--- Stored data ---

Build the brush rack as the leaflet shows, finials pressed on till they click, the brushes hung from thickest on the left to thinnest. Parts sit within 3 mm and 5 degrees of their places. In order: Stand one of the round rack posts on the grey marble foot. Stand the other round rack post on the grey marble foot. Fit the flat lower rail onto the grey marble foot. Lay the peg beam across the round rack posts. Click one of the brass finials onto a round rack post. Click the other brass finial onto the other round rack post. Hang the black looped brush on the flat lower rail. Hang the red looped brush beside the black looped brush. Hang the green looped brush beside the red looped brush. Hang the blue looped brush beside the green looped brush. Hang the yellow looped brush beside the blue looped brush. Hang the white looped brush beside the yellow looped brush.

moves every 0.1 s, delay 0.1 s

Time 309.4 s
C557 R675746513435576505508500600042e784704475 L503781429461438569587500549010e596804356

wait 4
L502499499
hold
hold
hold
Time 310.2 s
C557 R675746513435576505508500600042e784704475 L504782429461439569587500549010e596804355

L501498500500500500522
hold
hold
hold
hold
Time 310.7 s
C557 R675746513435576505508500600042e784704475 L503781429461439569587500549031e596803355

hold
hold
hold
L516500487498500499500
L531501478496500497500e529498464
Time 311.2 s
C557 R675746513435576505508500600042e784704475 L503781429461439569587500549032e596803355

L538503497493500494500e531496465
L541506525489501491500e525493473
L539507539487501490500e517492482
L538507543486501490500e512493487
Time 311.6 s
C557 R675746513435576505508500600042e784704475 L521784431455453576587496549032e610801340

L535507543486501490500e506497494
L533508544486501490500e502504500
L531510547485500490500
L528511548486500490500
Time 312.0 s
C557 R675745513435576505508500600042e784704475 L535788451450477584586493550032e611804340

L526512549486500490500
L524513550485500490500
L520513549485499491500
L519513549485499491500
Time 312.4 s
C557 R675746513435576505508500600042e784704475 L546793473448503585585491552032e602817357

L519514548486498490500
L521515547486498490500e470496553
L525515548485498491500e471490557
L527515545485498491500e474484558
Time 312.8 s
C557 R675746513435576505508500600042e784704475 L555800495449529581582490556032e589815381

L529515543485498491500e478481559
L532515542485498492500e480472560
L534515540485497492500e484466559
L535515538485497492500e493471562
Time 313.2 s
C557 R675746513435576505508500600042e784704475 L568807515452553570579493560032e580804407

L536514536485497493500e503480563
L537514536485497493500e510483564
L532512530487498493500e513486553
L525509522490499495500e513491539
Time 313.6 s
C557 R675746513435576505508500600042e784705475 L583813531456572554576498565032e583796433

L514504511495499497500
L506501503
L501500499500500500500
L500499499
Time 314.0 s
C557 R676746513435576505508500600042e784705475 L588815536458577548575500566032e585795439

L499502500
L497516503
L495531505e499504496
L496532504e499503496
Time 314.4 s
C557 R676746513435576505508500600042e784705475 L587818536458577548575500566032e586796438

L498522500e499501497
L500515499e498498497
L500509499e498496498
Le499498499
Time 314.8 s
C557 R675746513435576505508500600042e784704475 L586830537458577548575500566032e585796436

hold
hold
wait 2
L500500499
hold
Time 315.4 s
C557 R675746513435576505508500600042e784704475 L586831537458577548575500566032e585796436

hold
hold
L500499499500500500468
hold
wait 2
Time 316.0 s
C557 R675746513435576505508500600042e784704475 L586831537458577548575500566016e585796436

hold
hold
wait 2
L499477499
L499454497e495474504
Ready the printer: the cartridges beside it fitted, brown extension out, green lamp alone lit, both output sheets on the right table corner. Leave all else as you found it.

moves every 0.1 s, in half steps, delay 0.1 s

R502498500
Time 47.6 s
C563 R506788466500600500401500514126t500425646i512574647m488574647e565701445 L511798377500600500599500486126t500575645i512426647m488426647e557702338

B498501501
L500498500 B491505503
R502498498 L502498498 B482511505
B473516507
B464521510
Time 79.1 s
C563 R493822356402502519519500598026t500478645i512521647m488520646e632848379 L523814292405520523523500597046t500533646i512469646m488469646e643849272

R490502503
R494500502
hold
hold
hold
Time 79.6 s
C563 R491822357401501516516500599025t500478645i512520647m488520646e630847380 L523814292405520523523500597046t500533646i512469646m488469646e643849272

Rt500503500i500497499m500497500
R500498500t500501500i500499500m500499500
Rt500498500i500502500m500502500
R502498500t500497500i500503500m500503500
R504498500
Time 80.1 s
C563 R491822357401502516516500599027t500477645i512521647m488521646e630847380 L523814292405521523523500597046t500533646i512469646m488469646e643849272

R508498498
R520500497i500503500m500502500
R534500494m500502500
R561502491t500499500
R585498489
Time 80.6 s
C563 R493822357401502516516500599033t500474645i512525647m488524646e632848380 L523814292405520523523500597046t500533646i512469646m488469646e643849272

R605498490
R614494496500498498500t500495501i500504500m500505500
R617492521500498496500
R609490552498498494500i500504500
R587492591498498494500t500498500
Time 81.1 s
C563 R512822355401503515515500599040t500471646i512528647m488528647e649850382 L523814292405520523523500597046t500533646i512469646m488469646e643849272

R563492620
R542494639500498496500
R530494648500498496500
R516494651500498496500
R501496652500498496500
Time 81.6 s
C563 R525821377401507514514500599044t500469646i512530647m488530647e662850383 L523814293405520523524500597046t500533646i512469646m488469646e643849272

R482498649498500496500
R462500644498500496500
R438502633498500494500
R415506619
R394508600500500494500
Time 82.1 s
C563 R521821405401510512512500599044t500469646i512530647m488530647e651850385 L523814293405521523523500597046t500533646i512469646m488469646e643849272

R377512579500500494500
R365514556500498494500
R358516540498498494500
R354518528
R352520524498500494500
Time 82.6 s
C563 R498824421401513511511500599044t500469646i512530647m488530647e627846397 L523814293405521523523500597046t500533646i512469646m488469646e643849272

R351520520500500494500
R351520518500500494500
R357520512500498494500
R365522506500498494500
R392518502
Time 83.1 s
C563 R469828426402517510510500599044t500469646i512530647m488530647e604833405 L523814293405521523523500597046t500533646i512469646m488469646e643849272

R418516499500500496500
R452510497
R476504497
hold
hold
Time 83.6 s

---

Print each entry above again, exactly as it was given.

Build the brush rack as the leaflet shows, finials pressed on till they click, the brushes hung from thickest on the left to thinnest. Parts sit within 3 mm and 5 degrees of their places. In order: Stand one of the round rack posts on the grey marble foot. Stand the other round rack post on the grey marble foot. Fit the flat lower rail onto the grey marble foot. Lay the peg beam across the round rack posts. Click one of the brass finials onto a round rack post. Click the other brass finial onto the other round rack post. Hang the black looped brush on the flat lower rail. Hang the red looped brush beside the black looped brush. Hang the green looped brush beside the red looped brush. Hang the blue looped brush beside the green looped brush. Hang the yellow looped brush beside the blue looped brush. Hang the white looped brush beside the yellow looped brush.

moves every 0.1 s, delay 0.1 s

Time 309.4 s
C557 R675746513435576505508500600042e784704475 L503781429461438569587500549010e596804356

wait 4
L502499499
hold
hold
hold
Time 310.2 s
C557 R675746513435576505508500600042e784704475 L504782429461439569587500549010e596804355

L501498500500500500522
hold
hold
hold
hold
Time 310.7 s
C557 R675746513435576505508500600042e784704475 L503781429461439569587500549031e596803355

hold
hold
hold
L516500487498500499500
L531501478496500497500e529498464
Time 311.2 s
C557 R675746513435576505508500600042e784704475 L503781429461439569587500549032e596803355

L538503497493500494500e531496465
L541506525489501491500e525493473
L539507539487501490500e517492482
L538507543486501490500e512493487
Time 311.6 s
C557 R675746513435576505508500600042e784704475 L521784431455453576587496549032e610801340

L535507543486501490500e506497494
L533508544486501490500e502504500
L531510547485500490500
L528511548486500490500
Time 312.0 s
C557 R675745513435576505508500600042e784704475 L535788451450477584586493550032e611804340

L526512549486500490500
L524513550485500490500
L520513549485499491500
L519513549485499491500
Time 312.4 s
C557 R675746513435576505508500600042e784704475 L546793473448503585585491552032e602817357

L519514548486498490500
L521515547486498490500e470496553
L525515548485498491500e471490557
L527515545485498491500e474484558
Time 312.8 s
C557 R675746513435576505508500600042e784704475 L555800495449529581582490556032e589815381

L529515543485498491500e478481559
L532515542485498492500e480472560
L534515540485497492500e484466559
L535515538485497492500e493471562
Time 313.2 s
C557 R675746513435576505508500600042e784704475 L568807515452553570579493560032e580804407

L536514536485497493500e503480563
L537514536485497493500e510483564
L532512530487498493500e513486553
L525509522490499495500e513491539
Time 313.6 s
C557 R675746513435576505508500600042e784705475 L583813531456572554576498565032e583796433

L514504511495499497500
L506501503
L501500499500500500500
L500499499
Time 314.0 s
C557 R676746513435576505508500600042e784705475 L588815536458577548575500566032e585795439

L499502500
L497516503
L495531505e499504496
L496532504e499503496
Time 314.4 s
C557 R676746513435576505508500600042e784705475 L587818536458577548575500566032e586796438

L498522500e499501497
L500515499e498498497
L500509499e498496498
Le499498499
Time 314.8 s
C557 R675746513435576505508500600042e784704475 L586830537458577548575500566032e585796436

hold
hold
wait 2
L500500499
hold
Time 315.4 s
C557 R675746513435576505508500600042e784704475 L586831537458577548575500566032e585796436

hold
hold
L500499499500500500468
hold
wait 2
Time 316.0 s
C557 R675746513435576505508500600042e784704475 L586831537458577548575500566016e585796436

hold
hold
wait 2
L499477499
L499454497e495474504
Ready the printer: the cartridges beside it fitted, brown extension out, green lamp alone lit, both output sheets on the right table corner. Leave all else as you found it.

moves every 0.1 s, in half steps, delay 0.1 s

R502498500
Time 47.6 s
C563 R506788466500600500401500514126t500425646i512574647m488574647e565701445 L511798377500600500599500486126t500575645i512426647m488426647e557702338

B498501501
L500498500 B491505503
R502498498 L502498498 B482511505
B473516507
B464521510
Time 79.1 s
C563 R493822356402502519519500598026t500478645i512521647m488520646e632848379 L523814292405520523523500597046t500533646i512469646m488469646e643849272

R490502503
R494500502
hold
hold
hold
Time 79.6 s
C563 R491822357401501516516500599025t500478645i512520647m488520646e630847380 L523814292405520523523500597046t500533646i512469646m488469646e643849272

Rt500503500i500497499m500497500
R500498500t500501500i500499500m500499500
Rt500498500i500502500m500502500
R502498500t500497500i500503500m500503500
R504498500
Time 80.1 s
C563 R491822357401502516516500599027t500477645i512521647m488521646e630847380 L523814292405521523523500597046t500533646i512469646m488469646e643849272

R508498498
R520500497i500503500m500502500
R534500494m500502500
R561502491t500499500
R585498489
Time 80.6 s
C563 R493822357401502516516500599033t500474645i512525647m488524646e632848380 L523814292405520523523500597046t500533646i512469646m488469646e643849272

R605498490
R614494496500498498500t500495501i500504500m500505500
R617492521500498496500
R609490552498498494500i500504500
R587492591498498494500t500498500
Time 81.1 s
C563 R512822355401503515515500599040t500471646i512528647m488528647e649850382 L523814292405520523523500597046t500533646i512469646m488469646e643849272

R563492620
R542494639500498496500
R530494648500498496500
R516494651500498496500
R501496652500498496500
Time 81.6 s
C563 R525821377401507514514500599044t500469646i512530647m488530647e662850383 L523814293405520523524500597046t500533646i512469646m488469646e643849272

R482498649498500496500
R462500644498500496500
R438502633498500494500
R415506619
R394508600500500494500
Time 82.1 s
C563 R521821405401510512512500599044t500469646i512530647m488530647e651850385 L523814293405521523523500597046t500533646i512469646m488469646e643849272

R377512579500500494500
R365514556500498494500
R358516540498498494500
R354518528
R352520524498500494500
Time 82.6 s
C563 R498824421401513511511500599044t500469646i512530647m488530647e627846397 L523814293405521523523500597046t500533646i512469646m488469646e643849272

R351520520500500494500
R351520518500500494500
R357520512500498494500
R365522506500498494500
R392518502
Time 83.1 s
C563 R469828426402517510510500599044t500469646i512530647m488530647e604833405 L523814293405521523523500597046t500533646i512469646m488469646e643849272

R418516499500500496500
R452510497
R476504497
hold
hold
Time 83.6 s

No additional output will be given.